T-Mobile, the U.S based wireless network operator said that hackers stole customers’ data including names, billing zip codes, contact details, account numbers etc. T-Mobile has recently announced a merger with Sprint. According to the company’s statement, no financial data has been compromised. There is no idea about when and how the breach occurred but the unauthorized access was discovered on Monday and necessary action was taken to stop the breach. But reportedly, about 3 percent of the company’s customers’ data were affected which accounts for approximately 2 million accounts. The company currently has 77 million users.
T-Mobile has been sending messages to the customers to alert about the breach since Friday. But some customers said that the link in the text message appeared as phishing.
This is not the first time that such a security breach has been observed in the T-Mobile’s operation.
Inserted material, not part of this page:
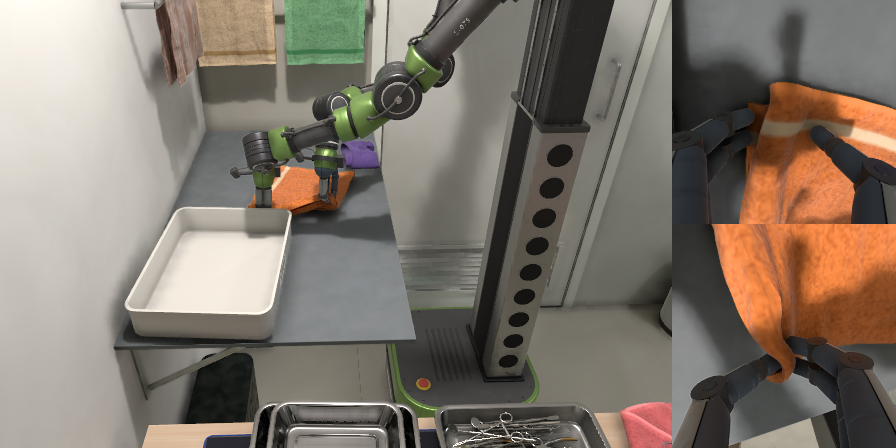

Three months back, a security researcher found a similar flaw in a T-Mobile subdomain used by the staff. The bug lets anyone access customer’s private data by using just phone number. A similar vulnerability was investigated a few months ago in another T-Mobile system which also exposed customers’ email addresses, their billing account numbers etc.
Earlier this year, many mobile giants including T-Mobile have been ordered to stop sharing customer location data with any third parties. The rule came after Ron Wyden who has served in the United States Senate since 1996 criticized such companies for their practice.